I don't understand what these axioms are for. I am used to axioms with distinct mathematical properties (eg definition of a vector space) and these axioms don't have that. I had an exam question that said

True/False/Uncertain. The Law of Demand is a direct result of diminishing marginal utility.

and I was supposed to use the scarcity axiom. But what does it mean to show this claim is false? The principle of scarcity is just that "resources are scarce". That's not mathematical. How can I prove the above statement is false using it?

My Question:

How can I tell when a question requires a proof versus merely conceptual reasoning / explaining? What is the difference between the two?

Answer 1

These assumptions actually have distinct mathematical ground, but your professor likely decided to leave this out for (of course bad) pedagogic reasons.

• scarcity: society has insufficient productive resources to fulfil all human wants and needs. Scarcity is the motive behind economics. If it is cheaper for everybody to get a given good from the ground than to produce it, then they are not economic goods, they don't have a market value and are not treated by introduction classes in economics. This can be stated as: for all actor, for all (studied) goods, the cost of acquiring the good is strictly positive.

• Rationality: people adopt the best actions to achieve their goals. Usually, this is translated in maths by introducing a utility function from the possession set to a measuring set (usually $\mathbb{R}$), and stating people always act in order to maximize their utility.
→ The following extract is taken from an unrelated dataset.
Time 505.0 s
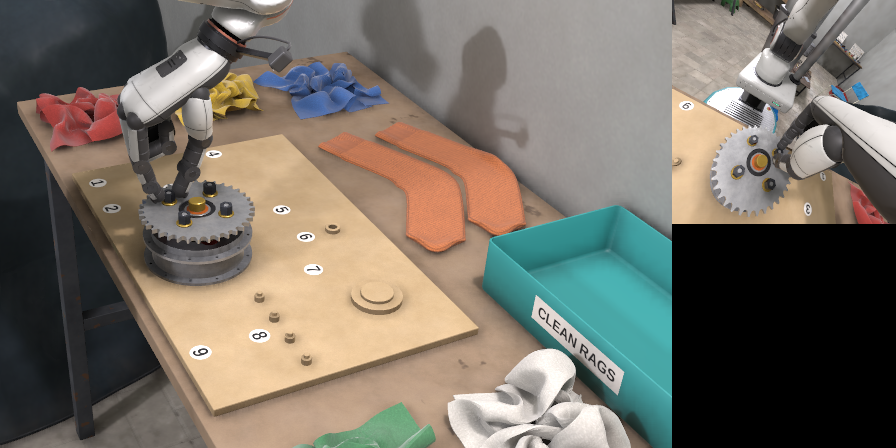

• Stable Preferences: Using the same utility function as above, this states that this function does not depend of time. This implies that if you prefer having a kilogram of soup than a kilogram of raw potatoes today, it will still be the case tomorrow.

• Equilibrium: Here I have to guess, but given your example I suppose you're studying equilibrium on the market. I guess what your teacher meant is that you study the economy at a time when the amount of goods or services sought by buyers is equal to the amount of goods or services produced by sellers.

All these definitions are not guaranteed to match with those implied by your teacher, but are consistent and widely taught in economics. When not otherwise specified, economical answers require referring to a consistent framework of axioms from which mathematics should be able to guide you to the solution you're trying to state. Different models can show different solution, but one model should give only one solution (which can be composite: "people buy more or less goods at the end of the month" is a valid solution, but "people buy more goods at the end of the month" and "people buy less goods at the end of the month" should not be obtained from the same data with the same model...).

However, economic practice does not require you to re-demonstrate any known result (mostly, the results which you know a name for can be used as starting points for your answers). If you're not confident with "explaining", you need to be able to think about a one-line mathematical justification for each explanation you give, and thus you will ensure your explanations give you the expected marks.

Answer 2

Without going into rigorous formulations in the language of the logic discipline: outside the mathematics discipline, we can think of an axiom as something that is accepted as fact without rigorous proof, usually because it appears self-evident, being observed countless times, in many different historical, social, cultural etc contexts. What is the difference from an assumption?

Well, by uttering the word "assumption", one already acknowledges that its generality is much less than that of an axiom. It may be an assumption that appears to hold widely, but not with the universality that an axiom carries. So changing assumptions is "fair game" -we try out different assumptions, to see what happens. On the other hand, ignoring an axiom, although certainly not "forbidden", casts a shadow of doubt on any results that will be obtained thus.

Under this view, three out of four of what your professor stated as "axioms", can indeed be seen as such, in my opinion and in the loose sense of the word we are applying here.

SCARCITY: The economics discipline would not exist without Scarcity: both efficiency and distributional issues would be non-existent in the long-run, in the absence of scarcity.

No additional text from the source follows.